第42話 生きるか死ぬか
「敵、敵敵……敵イイイイイイイイッ!」
「フンッ。そんなもの、わたくしには当たりませんわ……」
【シルル】の巧みな斧裁きに加え、『トランプルフィールド』による猛攻。触れてもいないのに木々が次々と薙ぎ倒される中、マズルカ殿下は淡々と躱してみせる。
土煙が上がって土臭さとともに視界不良になるが、高い魔力レベルのおかげか影の輪郭を見るだけでもある程度の状況は把握できた。
ちょうど敵の範囲内の2メートル以内に入るか入らないかってところで、殿下はぎりぎり避けているといった印象だ。おそらく一つの一つの動作の無駄を省くことによって、なるべく体力を温存しようという意図があるんだろう。
こういう具合に、よく観察しないとわからない細微な工夫を決戦の場で難なくやってのけるという点に、第一王女の卓越した度胸と才覚、さらには冷静沈着さが窺える。
自身に悪意を持つ者の体力を減らす効果のテクニック『聖なる鼓動』も相俟って、回避しているだけでも敵にダメージを与えられるという意味でも、殿下の策略は非常に優れているといえる。
ただ、それでも中位の魔物【シルル】には『自然回復量向上・中』があるわけで。お互いに隙を見せない限りは膠着状態となり、我慢比べの時間帯がしばらく続きそうだ。

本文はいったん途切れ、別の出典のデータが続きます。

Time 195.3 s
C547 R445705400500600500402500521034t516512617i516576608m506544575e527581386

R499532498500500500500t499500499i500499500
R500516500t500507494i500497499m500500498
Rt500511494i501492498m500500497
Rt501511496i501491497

王女自慢の高等技術『血の粛清』も、使用する時機をほんの僅かでも間違えると逆に窮地を招いてしまうだろう。
また、【シルル】の『嵐の予感』も偽物――【シルルの思念】のものとは比較にならないほど身体能力が向上するはずだ。当然、大きな消耗を代償にするだろうから、両者ともに奥の手を使うタイミングが重要になってくる。
「……」
二人の戦いは動きが少ないように見えるので極めて地味だが、その中身はといえば絶妙ともいえる駆け引きが繰り広げられており、まさに死闘と呼ぶに相応しいクオリティだった。

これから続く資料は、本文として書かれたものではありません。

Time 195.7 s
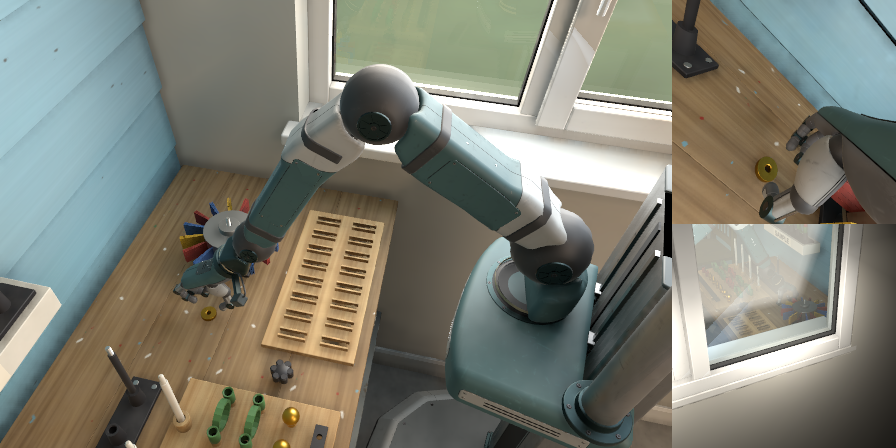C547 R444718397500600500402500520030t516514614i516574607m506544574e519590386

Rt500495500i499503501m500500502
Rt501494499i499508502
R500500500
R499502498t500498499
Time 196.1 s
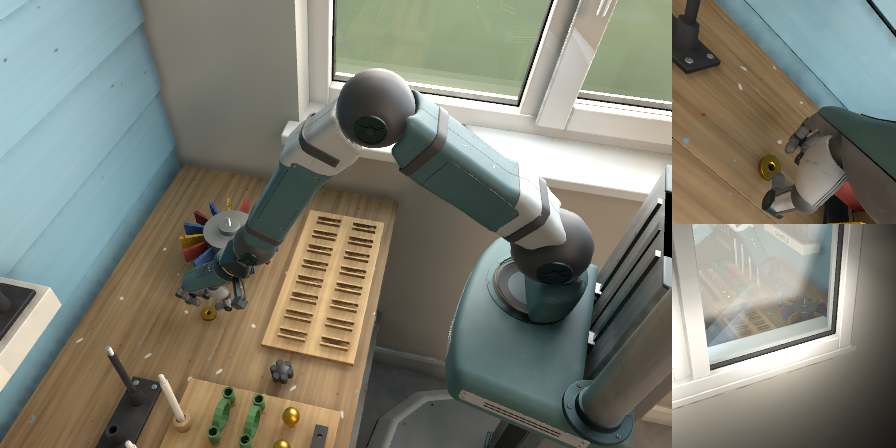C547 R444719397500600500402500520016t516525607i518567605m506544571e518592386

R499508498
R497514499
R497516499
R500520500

なんていうか、こうして遠目に見ているだけで声を失うほどの迫力なんだ。たとえ出せたとしても言葉だけでなく意味さえも瓦解してしまうように思える。
命をかなぐり捨ててでも勝つんだという闘争心と、元人間の魔物の執念がぶつかると、こうも縺れるものなのか。熾烈極まる激戦というか、とにかく重いんだ。何もかもが。
「マズルカ、シルル……何があろうと、余は現実を受け止めよう。これまで目を背けてきたことへの贖罪の意味でも……」
第一王子のローガはとても複雑そうな相好をしておられた。魔物に憑りつかれたとはいえ、想い人と妹が戦っているのだから当然ともいえるが。
「殿下ぁ……。私は、私は……イケナイ想像をしていまいそうです……」
侍従のロゼリアの表情もなんともいえない。彼女としても、マズルカに勝ってほしいという気持ちと、その恐怖の支配からいっそ逃れたいという気持ちがせめぎ合うようにして同居しているんだろう。俺と二人で夜逃げしようと企んでたくらいだからな。
「……」
「アイラ、どうした?」
「あ……い、いえ、ルード様、なんでもありません……」
その中でも、とりわけアイラの様子がおかしいことに俺は違和感を覚えていた。戦いの様子に夢中になっているというよりは、むしろ心ここにあらずといった雰囲気を醸し出していたからだ。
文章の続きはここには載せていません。